On HB2, a bitter but needed deal
Democratic Gov. Roy Cooper, and the leaders of the legislature’s Republican majority, House Speaker Tim Moore and Senate leader Phil Berger, along with business leaders working behind the scenes, forged a decidedly imperfect compromise Thursday: HB2 was repealed, the state retains control of rules governing multiple occupancy restrooms and showers, and there will be a moratorium on local ordinances regulating public accommodations or private employment practices (anti-discrimination laws) until December 1, 2020.
Pro-HB2 groups were opposed, having no concern about lost business or the damage to the state’s image as long as their hard-right ideology was upheld. They were thankfully in the minority. The ACLU and progressives think giving in on local ordinances and the regulation of showers and restrooms reinforced discrimination against those in the LGBT community, and they had a point. There’s no satisfaction in a deal on a discriminatory law that leaves the targets of discrimination feeling unheard and unprotected.
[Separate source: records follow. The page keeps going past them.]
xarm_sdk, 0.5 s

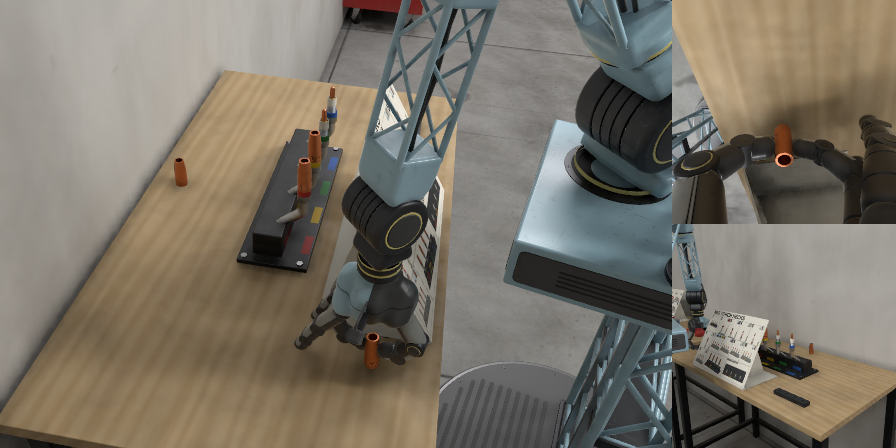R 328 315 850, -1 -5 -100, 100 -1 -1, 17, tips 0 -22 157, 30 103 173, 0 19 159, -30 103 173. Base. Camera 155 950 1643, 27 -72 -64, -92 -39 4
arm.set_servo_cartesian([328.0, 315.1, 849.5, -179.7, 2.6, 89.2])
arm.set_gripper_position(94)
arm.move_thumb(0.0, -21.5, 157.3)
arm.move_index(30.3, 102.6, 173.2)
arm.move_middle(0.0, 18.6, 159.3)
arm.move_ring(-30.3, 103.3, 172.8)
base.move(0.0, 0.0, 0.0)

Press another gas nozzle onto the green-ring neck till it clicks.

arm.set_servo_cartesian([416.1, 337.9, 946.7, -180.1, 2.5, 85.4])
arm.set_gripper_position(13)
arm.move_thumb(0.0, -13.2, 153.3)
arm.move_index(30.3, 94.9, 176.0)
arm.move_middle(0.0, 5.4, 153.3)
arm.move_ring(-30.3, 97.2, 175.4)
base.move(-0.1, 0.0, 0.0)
But this compromise was needed and, given the fear-mongering on one side and the outrage on the other, it was inevitable that any agreement would bring objections from both sides. Cooper made the deal he needed to make with Republicans. The state, already battered by the HB2 fallout was going to lose more business. And the NCAA and the Atlantic Coast Conference had made it clear that there would be no more championships played in North Carolina as long as HB2 existed.
Moore and Berger, feeling intense heat from business leaders and sensing a fading in public support for their position, needed this deal every bit as much as anyone else. The HB2 issue had become for North Carolina what the Confederate flag issue was for South Carolina, and the consequences in lost business and lost face were similar.
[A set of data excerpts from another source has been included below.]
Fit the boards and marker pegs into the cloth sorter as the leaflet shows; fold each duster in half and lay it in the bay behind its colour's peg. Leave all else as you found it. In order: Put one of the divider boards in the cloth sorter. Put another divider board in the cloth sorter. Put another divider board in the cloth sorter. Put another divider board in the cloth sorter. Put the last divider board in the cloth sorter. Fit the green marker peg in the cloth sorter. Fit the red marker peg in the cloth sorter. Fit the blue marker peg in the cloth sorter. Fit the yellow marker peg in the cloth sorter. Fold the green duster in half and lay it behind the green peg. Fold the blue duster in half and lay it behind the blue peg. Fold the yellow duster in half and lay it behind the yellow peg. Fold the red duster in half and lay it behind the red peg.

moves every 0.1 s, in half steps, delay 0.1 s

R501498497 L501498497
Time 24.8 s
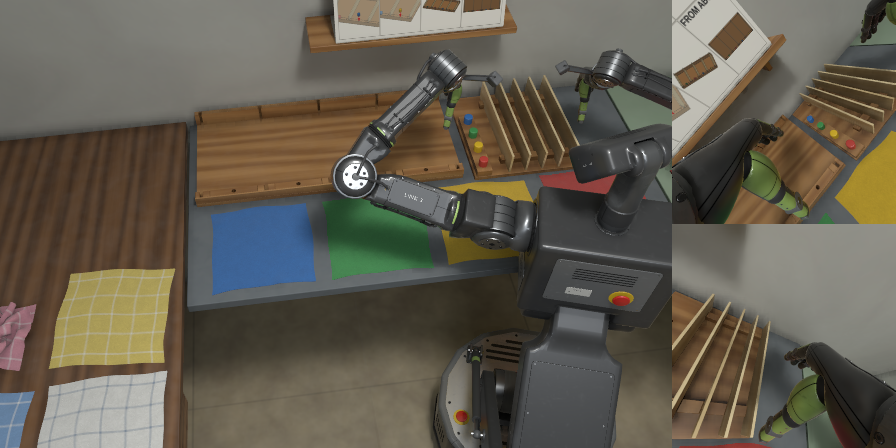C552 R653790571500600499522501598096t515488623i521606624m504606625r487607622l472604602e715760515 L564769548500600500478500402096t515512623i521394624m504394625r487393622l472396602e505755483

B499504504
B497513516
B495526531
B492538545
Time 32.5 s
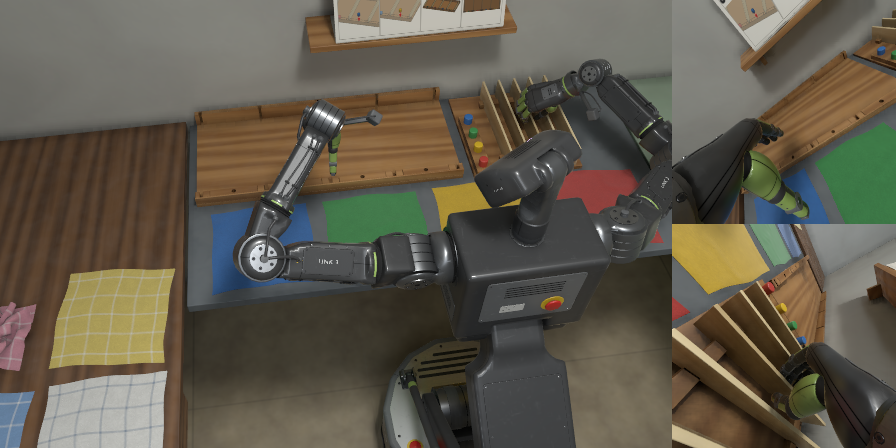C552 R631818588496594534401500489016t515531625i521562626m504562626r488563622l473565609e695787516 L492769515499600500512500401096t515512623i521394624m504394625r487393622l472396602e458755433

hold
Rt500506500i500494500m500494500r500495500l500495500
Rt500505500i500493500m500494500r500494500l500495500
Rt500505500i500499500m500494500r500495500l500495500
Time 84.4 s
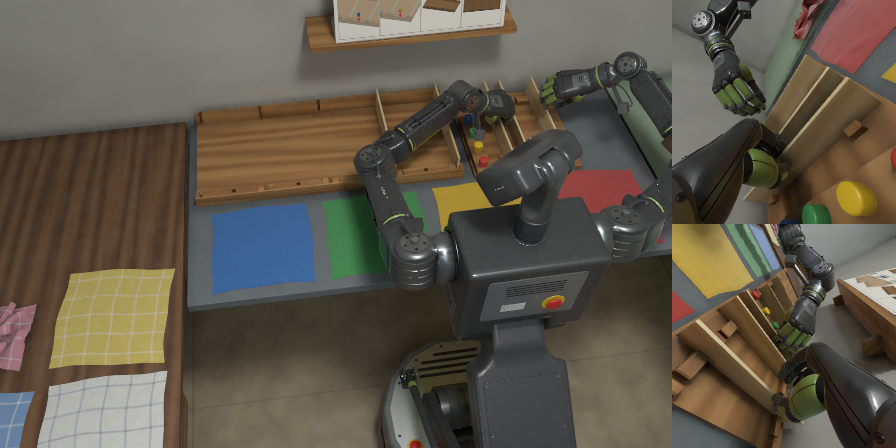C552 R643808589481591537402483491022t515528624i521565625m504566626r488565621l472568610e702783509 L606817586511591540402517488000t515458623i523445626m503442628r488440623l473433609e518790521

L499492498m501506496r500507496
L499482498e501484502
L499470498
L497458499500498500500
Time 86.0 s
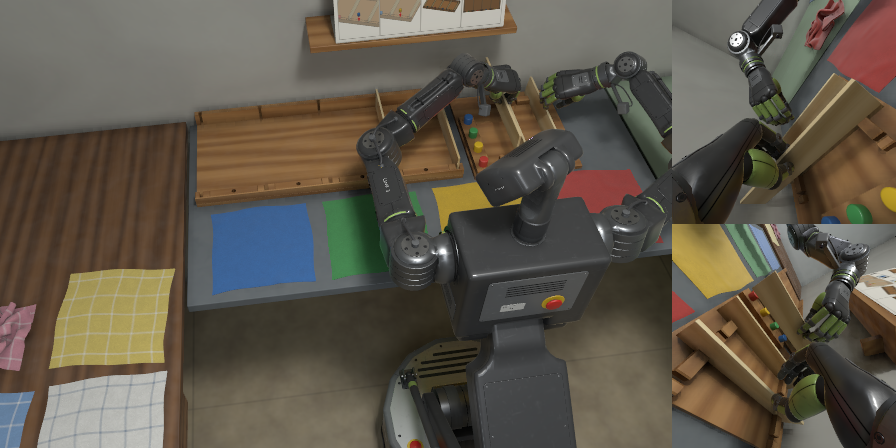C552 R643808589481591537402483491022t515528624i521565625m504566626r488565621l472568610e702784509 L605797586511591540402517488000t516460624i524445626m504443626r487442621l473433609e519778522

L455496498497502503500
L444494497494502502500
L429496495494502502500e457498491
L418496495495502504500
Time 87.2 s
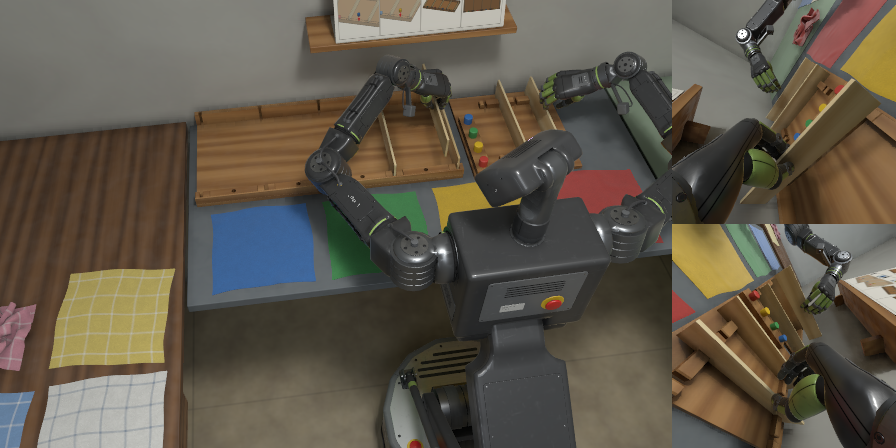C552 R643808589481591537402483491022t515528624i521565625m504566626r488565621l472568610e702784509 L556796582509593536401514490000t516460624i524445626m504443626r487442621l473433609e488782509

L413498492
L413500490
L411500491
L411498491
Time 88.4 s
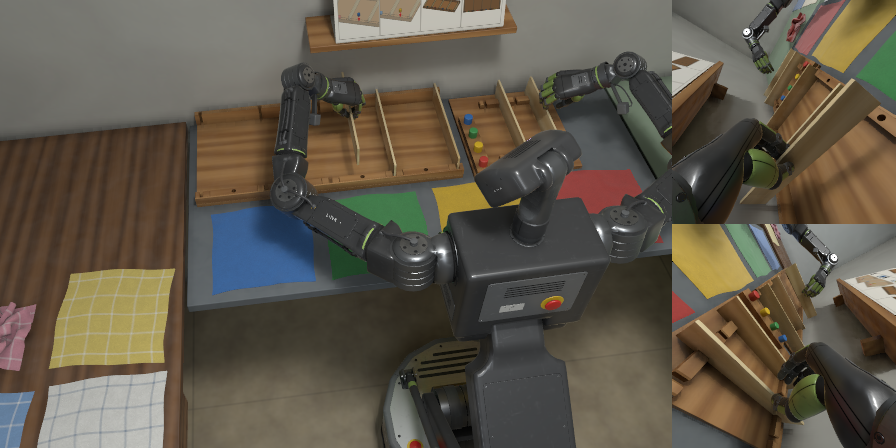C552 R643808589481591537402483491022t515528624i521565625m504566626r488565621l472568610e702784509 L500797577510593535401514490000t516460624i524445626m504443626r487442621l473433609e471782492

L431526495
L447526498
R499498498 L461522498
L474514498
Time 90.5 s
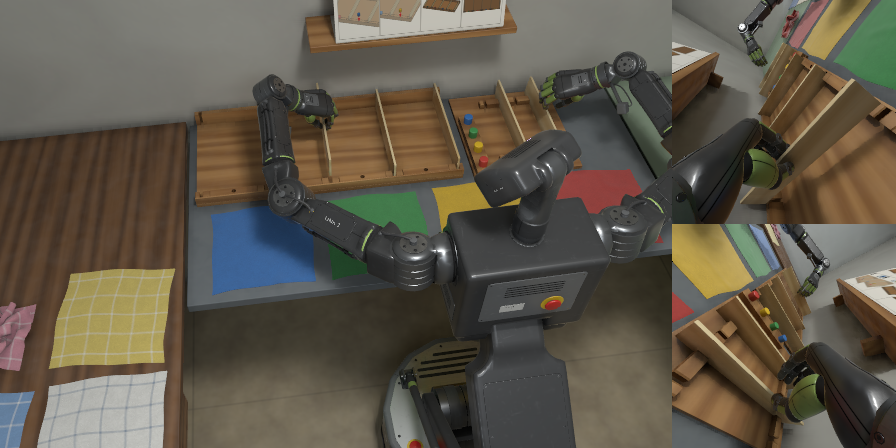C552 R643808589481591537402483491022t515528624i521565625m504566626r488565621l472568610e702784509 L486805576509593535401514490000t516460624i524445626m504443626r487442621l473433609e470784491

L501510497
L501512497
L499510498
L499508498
Make no mistake. Thanks to a hasty (one day) action to pass HB2 to overturn a Charlotte ordinance allowing transgender people to use the bathrooms of the gender with which they identify — something they’d been doing for decades anyway — North Carolina suffered huge casualties. This was a national embarrassment, courtesy of Republican leaders in the General Assembly amateurishly flexing their muscle to please their hard-right base.
Cooper might have let them continue to twist in the wind, considering that he won the governorship despite Donald Trump carrying North Carolina and McCrory’s incumbency, but he did the right thing. The state’s best interest won out. Thursday brought not a happy ending to HB2, but an ending nonetheless.